Chapter 2
The message on my phone glowed cheerily.
The Rose Moon is tomorrow. Ritual starts at noon. Don't be late!
I reread it, knowing better than to interpret its tone as cheery. Laney was never cheery with me. "Contemptuous," often. "Suspicious," regularly. "Outright hostile," at least once a month. But cheerful? Never.
To be honest, I was more comfortable with contempt than cheer.
Leaning back in my chair, I dropped my phone on the counter beside the microscope. The snow-white cat lounging on the microscope's other side cracked one blue eye open, peered at me, then closed it again. I pinched the bridge of my nose until it hurt, letting the pain clear the fog from my head.
The Rose Moon. No one else considered the pinkish moon of early summer to be bad luck, but it had haunted me my entire life. I'd been born on a Rose Moon, and my mother had even named me after it—Saber Rose—ensuring it would haunt me forever.
A hint of leafy, citrus smoke teased my nose, leaking from my broken memories of a long-ago Rose Moon. I squinted, my eyes losing focus as I chased the dim flashes of a dark alley, cold rain, and a faceless figure in a hooded jacket. As my fractured recollection disintegrated into blank nothingness, a suffocating wave of bitter, raging despair rose in its place, clogging my throat until I could scarcely breathe.
My mind might be incapable of recalling that time of my life, but my heart knew what had broken me.
Most days, I was glad I couldn't remember.
Pushing all thoughts of the past away, I positioned my face in front of the microscope's eyepiece and turned the fine focus knob.
"Saber!"
The door beside me flew open and I almost put the microscope through my eye socket.
"What?" I snarled.
Kaitlynn hung in the doorway, her green scrubs stained with something wet and her mouth slack at my aggressive response.
"Sorry." My voice rose half an octave as I smiled. "You startled me.
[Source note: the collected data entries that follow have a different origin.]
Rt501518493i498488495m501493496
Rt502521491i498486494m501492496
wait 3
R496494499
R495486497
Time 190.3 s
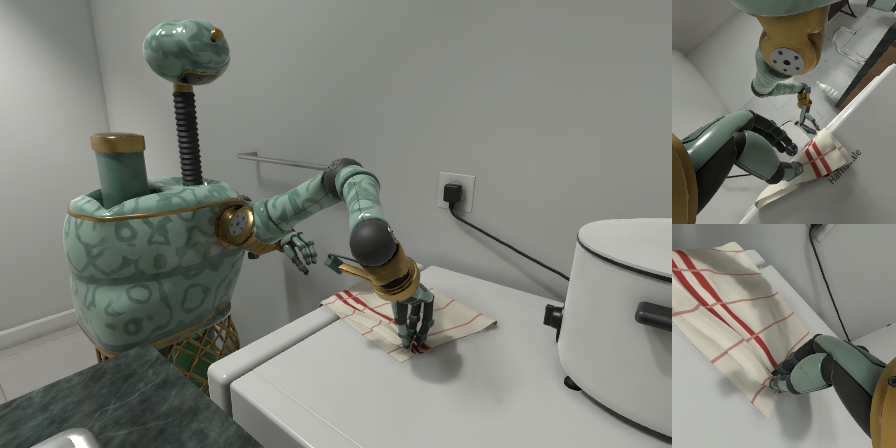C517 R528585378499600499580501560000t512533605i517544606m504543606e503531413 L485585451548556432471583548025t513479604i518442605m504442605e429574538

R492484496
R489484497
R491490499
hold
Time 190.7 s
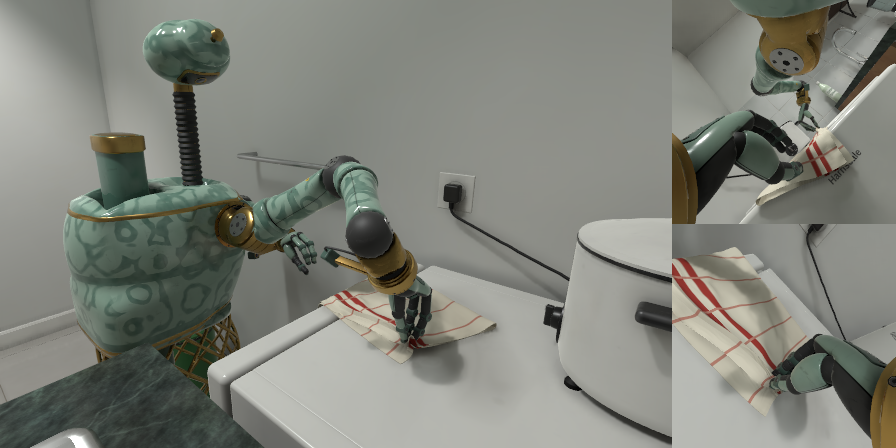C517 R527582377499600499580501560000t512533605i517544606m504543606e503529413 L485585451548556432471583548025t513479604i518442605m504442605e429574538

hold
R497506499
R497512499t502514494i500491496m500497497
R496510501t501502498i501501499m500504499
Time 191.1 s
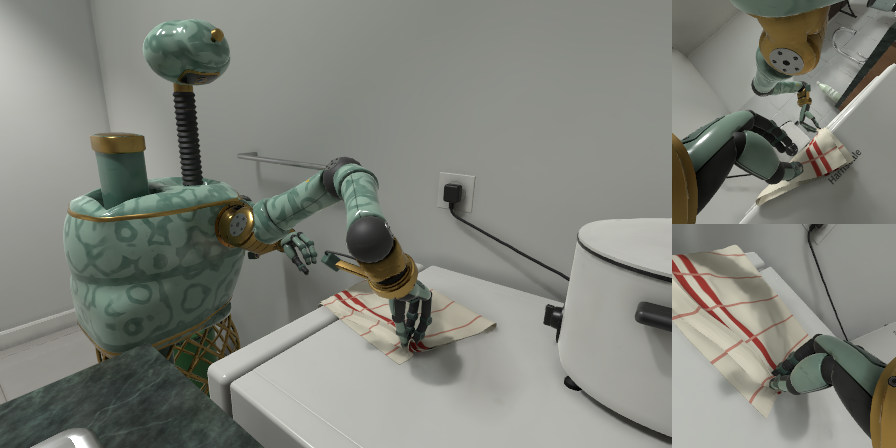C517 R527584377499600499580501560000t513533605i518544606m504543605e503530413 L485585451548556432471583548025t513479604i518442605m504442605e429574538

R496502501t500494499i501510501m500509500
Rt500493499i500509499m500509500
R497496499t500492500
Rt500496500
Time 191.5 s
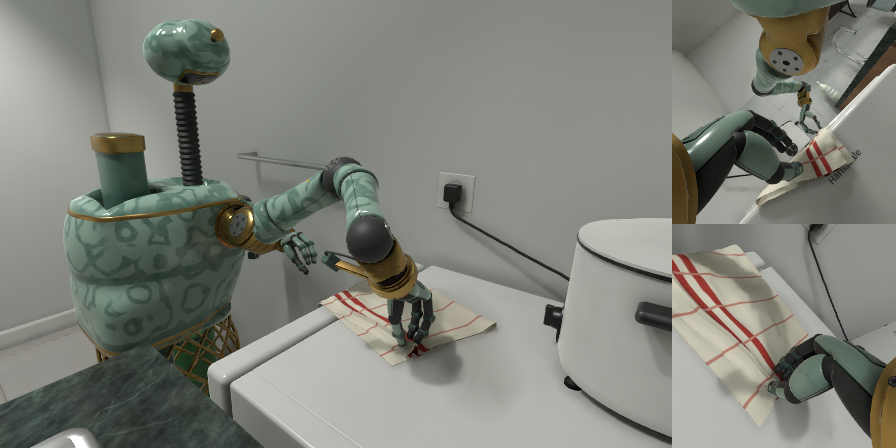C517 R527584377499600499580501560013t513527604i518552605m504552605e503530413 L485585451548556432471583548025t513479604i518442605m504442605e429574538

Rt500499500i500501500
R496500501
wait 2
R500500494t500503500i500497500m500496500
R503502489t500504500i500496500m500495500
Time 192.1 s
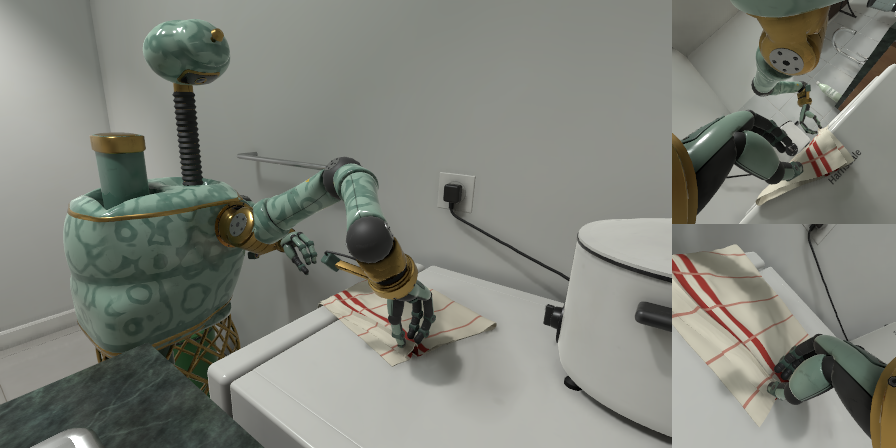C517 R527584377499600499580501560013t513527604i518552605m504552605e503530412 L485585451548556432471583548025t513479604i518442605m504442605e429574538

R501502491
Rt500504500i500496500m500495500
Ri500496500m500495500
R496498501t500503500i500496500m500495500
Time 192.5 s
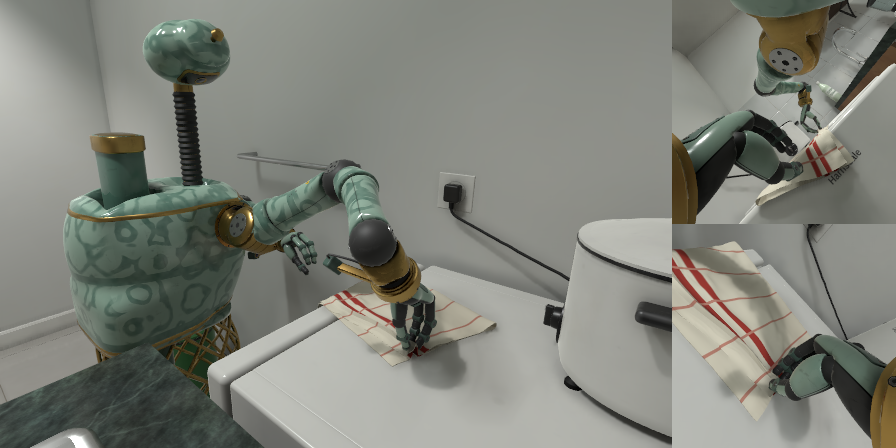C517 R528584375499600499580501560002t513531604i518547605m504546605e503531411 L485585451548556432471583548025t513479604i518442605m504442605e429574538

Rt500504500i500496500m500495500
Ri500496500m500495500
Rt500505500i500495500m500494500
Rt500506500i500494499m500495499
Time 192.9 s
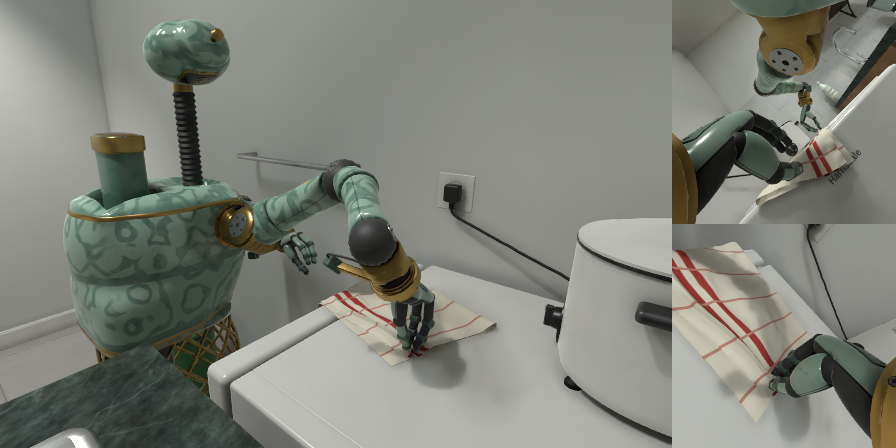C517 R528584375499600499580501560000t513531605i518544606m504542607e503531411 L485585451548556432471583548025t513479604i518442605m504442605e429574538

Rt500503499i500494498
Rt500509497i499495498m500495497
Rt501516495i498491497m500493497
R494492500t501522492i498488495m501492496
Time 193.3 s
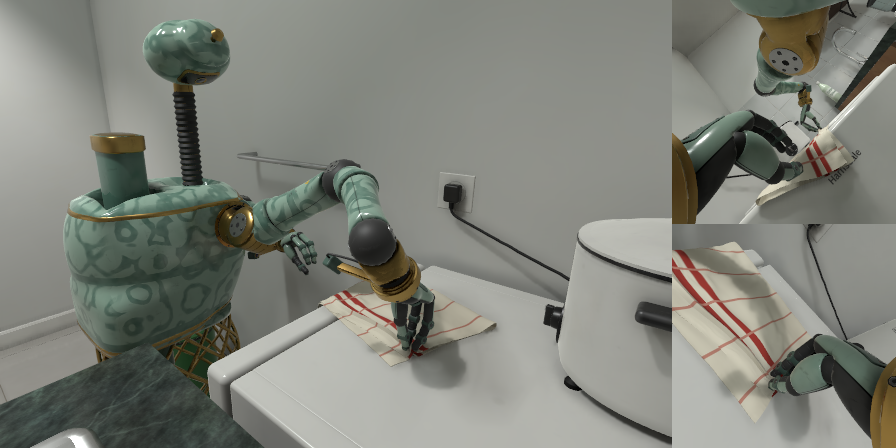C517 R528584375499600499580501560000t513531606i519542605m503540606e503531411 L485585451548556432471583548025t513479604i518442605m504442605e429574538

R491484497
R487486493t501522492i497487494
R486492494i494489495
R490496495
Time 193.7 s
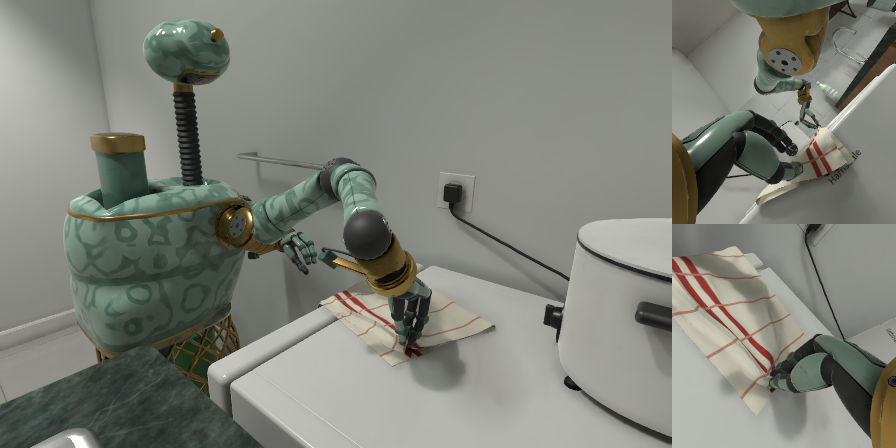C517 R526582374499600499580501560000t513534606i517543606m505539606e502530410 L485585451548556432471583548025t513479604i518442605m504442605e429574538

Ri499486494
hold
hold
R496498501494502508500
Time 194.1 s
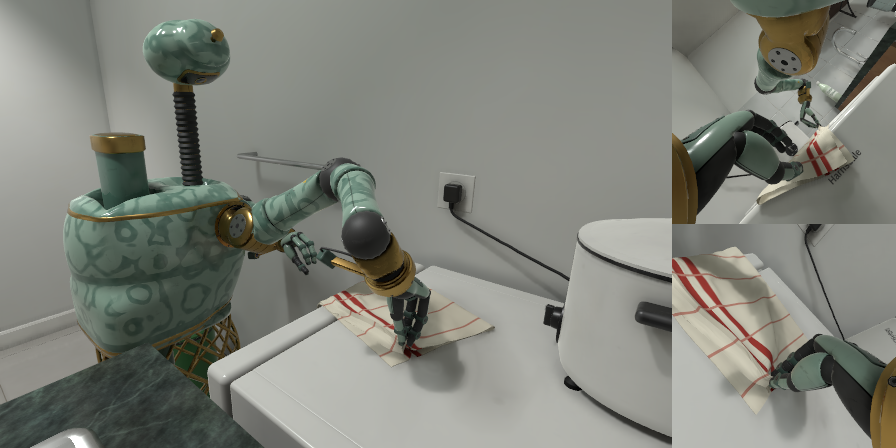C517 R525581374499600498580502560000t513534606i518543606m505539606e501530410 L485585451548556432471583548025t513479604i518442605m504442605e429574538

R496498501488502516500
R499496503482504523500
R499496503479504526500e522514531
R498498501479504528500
What's up?"
Blinking, she recovered her wits. "Oh, actually, I'm just—Dr. Lloyd's last appointment peed everywhere and cleanup took forever, and I have a thing planned tonight. I haven't had time to feed the cats, but I don't want to be late, so I was hoping… if possible…?"
She trailed off, waiting for me to volunteer. The white cat beside me stared unblinkingly at her, but she didn't react to the animal in the lab room—nor did she comment on his unearthly eyes, pale blue and crystalline with no visible pupils. She didn't see him at all.
"Sure, I'd be happy to help out!" I replied brightly.
The cat flicked his tail in annoyance.
Beaming, Kaitlynn gushed, "Thanks. I owe you one. Coffee tomorrow?"
"I'm off tomorrow."
"Oh, then for your next shift?"
"Sounds good!"
She bounced out, swinging the door shut, and my smile dropped.
Utterly authentic. A breathtaking performance.
I shot the cat an irritated look before returning to the microscope. I examined the skin scraping under the lens, identifying the cigar-shaped bodies of demodex mites, and made a note on the requisition beside me. I had two more samples to check—a urinalysis and a white blood cell count—but pushed away from the table. I'd feed the animals first, then finish my lab work.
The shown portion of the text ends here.